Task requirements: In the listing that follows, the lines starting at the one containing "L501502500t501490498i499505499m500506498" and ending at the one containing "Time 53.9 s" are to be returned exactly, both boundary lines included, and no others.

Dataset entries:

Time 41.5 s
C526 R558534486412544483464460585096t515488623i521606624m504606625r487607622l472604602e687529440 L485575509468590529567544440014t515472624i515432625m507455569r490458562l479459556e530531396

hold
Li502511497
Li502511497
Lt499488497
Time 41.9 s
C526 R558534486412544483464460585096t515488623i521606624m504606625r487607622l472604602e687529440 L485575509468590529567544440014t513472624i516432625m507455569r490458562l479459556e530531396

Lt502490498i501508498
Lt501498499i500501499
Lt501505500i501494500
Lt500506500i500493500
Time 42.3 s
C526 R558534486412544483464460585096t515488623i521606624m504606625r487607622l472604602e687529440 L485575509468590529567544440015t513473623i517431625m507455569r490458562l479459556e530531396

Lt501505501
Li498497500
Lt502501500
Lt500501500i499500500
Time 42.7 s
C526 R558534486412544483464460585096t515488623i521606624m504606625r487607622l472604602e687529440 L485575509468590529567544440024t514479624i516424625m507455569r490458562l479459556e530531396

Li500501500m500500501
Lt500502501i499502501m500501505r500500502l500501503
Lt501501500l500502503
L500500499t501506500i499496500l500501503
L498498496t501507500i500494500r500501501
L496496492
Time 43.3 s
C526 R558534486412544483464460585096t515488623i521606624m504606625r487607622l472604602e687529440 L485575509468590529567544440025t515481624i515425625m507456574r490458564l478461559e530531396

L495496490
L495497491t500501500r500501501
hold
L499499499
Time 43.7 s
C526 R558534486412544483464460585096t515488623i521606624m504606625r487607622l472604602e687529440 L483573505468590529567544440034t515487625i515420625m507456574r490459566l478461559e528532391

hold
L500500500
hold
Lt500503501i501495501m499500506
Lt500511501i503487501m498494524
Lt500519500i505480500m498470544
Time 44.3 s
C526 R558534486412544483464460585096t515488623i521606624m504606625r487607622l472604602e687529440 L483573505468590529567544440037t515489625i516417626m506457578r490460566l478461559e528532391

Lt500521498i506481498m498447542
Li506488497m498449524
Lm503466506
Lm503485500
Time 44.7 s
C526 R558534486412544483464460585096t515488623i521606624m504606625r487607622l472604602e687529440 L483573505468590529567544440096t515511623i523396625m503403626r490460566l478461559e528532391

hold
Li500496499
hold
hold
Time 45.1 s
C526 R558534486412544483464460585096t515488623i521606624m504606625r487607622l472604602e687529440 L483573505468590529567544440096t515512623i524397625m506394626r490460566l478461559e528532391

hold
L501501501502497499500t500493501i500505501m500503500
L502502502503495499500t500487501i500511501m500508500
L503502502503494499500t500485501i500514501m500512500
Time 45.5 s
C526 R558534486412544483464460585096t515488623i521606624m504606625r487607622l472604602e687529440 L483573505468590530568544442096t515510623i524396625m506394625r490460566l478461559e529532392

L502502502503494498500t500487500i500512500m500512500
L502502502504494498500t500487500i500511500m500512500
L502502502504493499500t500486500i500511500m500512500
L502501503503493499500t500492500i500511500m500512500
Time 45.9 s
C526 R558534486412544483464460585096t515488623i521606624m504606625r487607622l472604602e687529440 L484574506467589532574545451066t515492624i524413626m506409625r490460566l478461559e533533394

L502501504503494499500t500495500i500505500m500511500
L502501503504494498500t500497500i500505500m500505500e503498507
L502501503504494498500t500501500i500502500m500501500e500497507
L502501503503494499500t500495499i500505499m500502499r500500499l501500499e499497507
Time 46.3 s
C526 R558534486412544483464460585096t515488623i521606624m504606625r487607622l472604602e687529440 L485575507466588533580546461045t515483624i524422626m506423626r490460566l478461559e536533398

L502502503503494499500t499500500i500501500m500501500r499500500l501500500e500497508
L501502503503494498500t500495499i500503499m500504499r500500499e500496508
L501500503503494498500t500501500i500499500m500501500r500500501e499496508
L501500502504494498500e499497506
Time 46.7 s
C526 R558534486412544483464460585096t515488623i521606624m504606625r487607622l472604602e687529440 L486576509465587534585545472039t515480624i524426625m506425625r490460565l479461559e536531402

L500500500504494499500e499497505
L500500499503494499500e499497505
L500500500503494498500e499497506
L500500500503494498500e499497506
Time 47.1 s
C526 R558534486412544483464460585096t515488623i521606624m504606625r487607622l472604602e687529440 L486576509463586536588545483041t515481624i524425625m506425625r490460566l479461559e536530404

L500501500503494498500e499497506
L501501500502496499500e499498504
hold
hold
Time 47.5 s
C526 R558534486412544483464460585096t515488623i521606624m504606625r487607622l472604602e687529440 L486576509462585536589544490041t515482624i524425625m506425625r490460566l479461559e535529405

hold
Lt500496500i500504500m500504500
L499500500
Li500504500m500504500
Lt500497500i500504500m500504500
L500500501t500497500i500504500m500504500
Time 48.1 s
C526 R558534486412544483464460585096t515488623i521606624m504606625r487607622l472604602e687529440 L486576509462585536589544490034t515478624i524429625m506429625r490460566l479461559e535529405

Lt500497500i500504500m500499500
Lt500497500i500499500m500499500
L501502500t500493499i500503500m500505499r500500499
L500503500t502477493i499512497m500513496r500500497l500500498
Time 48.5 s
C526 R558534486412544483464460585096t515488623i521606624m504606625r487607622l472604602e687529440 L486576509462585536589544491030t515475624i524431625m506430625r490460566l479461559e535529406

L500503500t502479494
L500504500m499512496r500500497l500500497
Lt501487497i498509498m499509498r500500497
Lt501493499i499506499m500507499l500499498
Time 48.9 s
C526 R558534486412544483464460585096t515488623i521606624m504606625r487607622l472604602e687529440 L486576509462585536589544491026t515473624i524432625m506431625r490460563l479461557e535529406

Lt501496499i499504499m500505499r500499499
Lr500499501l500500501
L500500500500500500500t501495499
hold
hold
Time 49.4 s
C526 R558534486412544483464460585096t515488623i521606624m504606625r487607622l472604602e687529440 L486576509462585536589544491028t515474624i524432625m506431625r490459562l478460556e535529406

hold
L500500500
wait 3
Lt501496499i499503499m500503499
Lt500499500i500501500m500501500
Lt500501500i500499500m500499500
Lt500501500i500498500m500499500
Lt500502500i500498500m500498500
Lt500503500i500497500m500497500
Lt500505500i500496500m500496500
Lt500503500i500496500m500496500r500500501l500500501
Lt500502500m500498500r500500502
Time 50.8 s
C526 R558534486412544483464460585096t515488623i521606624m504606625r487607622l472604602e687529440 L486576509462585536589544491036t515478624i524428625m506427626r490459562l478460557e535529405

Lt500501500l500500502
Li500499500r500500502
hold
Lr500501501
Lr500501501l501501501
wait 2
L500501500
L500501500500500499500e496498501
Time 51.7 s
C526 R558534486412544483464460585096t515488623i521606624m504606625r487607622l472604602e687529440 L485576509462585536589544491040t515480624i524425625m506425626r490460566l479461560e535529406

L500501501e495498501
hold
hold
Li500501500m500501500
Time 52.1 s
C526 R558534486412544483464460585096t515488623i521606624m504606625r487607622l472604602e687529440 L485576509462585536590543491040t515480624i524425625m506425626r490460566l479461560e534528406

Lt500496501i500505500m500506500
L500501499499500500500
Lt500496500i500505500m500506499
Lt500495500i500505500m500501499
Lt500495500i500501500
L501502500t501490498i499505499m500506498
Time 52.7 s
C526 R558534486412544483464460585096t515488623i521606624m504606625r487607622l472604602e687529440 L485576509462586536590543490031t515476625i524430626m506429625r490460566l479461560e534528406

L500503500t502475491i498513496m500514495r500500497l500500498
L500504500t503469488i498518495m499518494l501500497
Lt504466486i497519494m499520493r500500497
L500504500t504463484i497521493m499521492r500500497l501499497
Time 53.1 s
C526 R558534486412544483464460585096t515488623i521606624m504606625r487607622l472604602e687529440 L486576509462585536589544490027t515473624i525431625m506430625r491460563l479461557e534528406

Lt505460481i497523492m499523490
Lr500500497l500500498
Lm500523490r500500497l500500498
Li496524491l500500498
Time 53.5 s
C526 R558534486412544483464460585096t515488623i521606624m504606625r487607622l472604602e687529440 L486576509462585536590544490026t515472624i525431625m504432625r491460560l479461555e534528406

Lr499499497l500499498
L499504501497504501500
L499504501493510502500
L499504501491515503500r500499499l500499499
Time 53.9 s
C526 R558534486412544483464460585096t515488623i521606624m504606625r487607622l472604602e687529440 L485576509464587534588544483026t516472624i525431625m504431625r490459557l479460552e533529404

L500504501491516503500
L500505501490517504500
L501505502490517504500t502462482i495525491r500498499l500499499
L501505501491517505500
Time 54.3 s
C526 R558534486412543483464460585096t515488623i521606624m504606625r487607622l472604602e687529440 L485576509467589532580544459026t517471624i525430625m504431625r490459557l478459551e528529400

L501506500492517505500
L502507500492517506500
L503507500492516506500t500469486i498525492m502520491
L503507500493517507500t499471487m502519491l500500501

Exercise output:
L501502500t501490498i499505499m500506498
Time 52.7 s
C526 R558534486412544483464460585096t515488623i521606624m504606625r487607622l472604602e687529440 L485576509462586536590543490031t515476625i524430626m506429625r490460566l479461560e534528406

L500503500t502475491i498513496m500514495r500500497l500500498
L500504500t503469488i498518495m499518494l501500497
Lt504466486i497519494m499520493r500500497
L500504500t504463484i497521493m499521492r500500497l501499497
Time 53.1 s
C526 R558534486412544483464460585096t515488623i521606624m504606625r487607622l472604602e687529440 L486576509462585536589544490027t515473624i525431625m506430625r491460563l479461557e534528406

Lt505460481i497523492m499523490
Lr500500497l500500498
Lm500523490r500500497l500500498
Li496524491l500500498
Time 53.5 s
C526 R558534486412544483464460585096t515488623i521606624m504606625r487607622l472604602e687529440 L486576509462585536590544490026t515472624i525431625m504432625r491460560l479461555e534528406

Lr499499497l500499498
L499504501497504501500
L499504501493510502500
L499504501491515503500r500499499l500499499
Time 53.9 s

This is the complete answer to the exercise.